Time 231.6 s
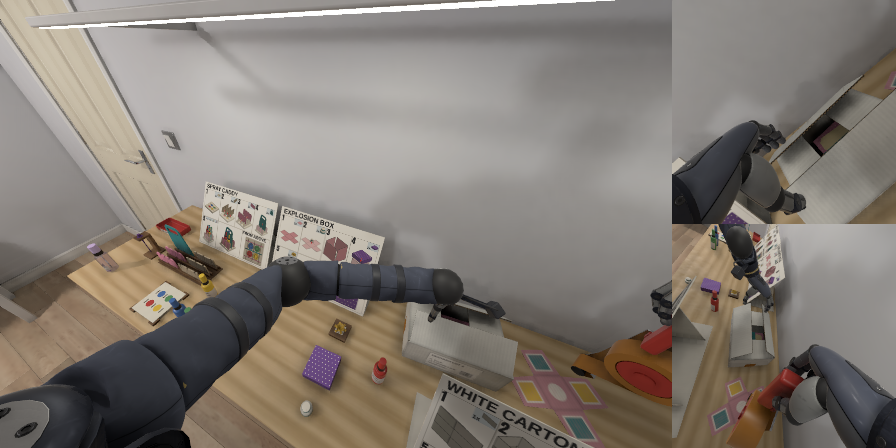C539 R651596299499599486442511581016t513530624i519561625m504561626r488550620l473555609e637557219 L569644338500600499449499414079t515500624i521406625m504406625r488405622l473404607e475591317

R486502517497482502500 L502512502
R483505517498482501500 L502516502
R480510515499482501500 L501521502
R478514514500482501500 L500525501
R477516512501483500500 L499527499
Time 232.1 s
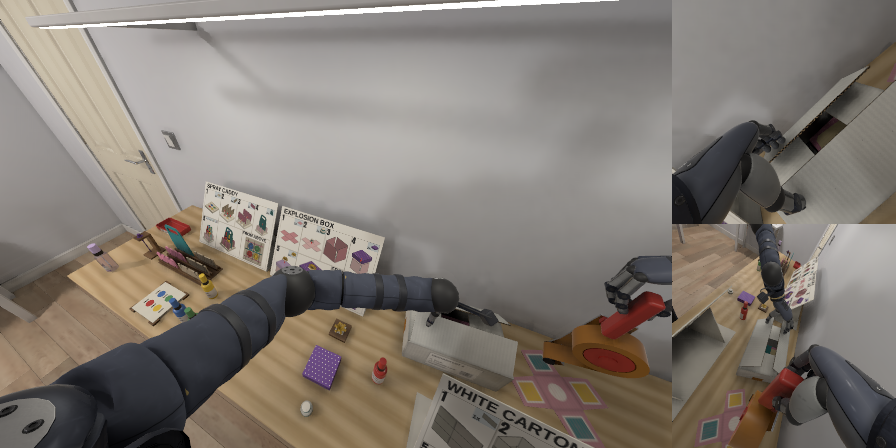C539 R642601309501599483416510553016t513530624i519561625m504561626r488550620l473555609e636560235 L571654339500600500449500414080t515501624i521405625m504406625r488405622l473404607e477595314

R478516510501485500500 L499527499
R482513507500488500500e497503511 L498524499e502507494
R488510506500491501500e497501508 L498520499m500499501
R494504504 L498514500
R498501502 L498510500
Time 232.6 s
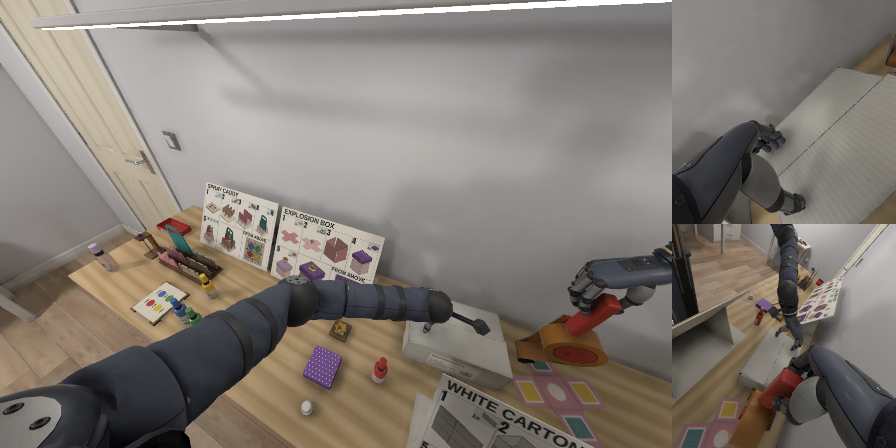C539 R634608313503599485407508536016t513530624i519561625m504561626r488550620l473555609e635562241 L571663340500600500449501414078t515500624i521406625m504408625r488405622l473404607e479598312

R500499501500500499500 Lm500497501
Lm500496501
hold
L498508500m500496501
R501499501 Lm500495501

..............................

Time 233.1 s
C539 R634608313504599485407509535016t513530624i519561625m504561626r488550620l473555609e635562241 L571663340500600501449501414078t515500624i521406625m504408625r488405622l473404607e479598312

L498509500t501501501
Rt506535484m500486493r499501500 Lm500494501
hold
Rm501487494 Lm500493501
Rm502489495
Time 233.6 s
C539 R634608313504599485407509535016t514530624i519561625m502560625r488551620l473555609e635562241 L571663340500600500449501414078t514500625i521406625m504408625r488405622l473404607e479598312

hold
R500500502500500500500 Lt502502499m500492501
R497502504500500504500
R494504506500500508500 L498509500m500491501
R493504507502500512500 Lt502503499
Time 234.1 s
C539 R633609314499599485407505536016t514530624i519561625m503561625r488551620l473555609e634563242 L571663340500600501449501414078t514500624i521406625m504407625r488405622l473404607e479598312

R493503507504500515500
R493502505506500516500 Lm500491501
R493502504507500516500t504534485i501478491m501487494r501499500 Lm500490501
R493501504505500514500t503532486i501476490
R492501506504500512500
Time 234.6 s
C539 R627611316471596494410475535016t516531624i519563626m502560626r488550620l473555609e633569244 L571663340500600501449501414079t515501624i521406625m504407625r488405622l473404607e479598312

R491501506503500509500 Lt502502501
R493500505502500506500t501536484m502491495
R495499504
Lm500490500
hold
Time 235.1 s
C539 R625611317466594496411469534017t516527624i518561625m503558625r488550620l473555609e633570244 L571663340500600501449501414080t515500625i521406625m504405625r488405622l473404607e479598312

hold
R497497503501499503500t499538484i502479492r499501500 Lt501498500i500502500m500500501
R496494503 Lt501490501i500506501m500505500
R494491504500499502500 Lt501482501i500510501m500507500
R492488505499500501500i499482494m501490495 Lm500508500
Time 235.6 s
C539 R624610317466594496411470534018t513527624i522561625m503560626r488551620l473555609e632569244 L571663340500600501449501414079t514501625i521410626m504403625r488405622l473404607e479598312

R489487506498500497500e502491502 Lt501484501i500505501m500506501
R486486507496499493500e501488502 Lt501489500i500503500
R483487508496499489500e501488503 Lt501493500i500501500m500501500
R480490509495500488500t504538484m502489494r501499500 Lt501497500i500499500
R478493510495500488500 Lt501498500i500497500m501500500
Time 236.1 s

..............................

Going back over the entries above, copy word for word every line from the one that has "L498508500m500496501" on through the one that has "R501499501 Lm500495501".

L498508500m500496501
R501499501 Lm500495501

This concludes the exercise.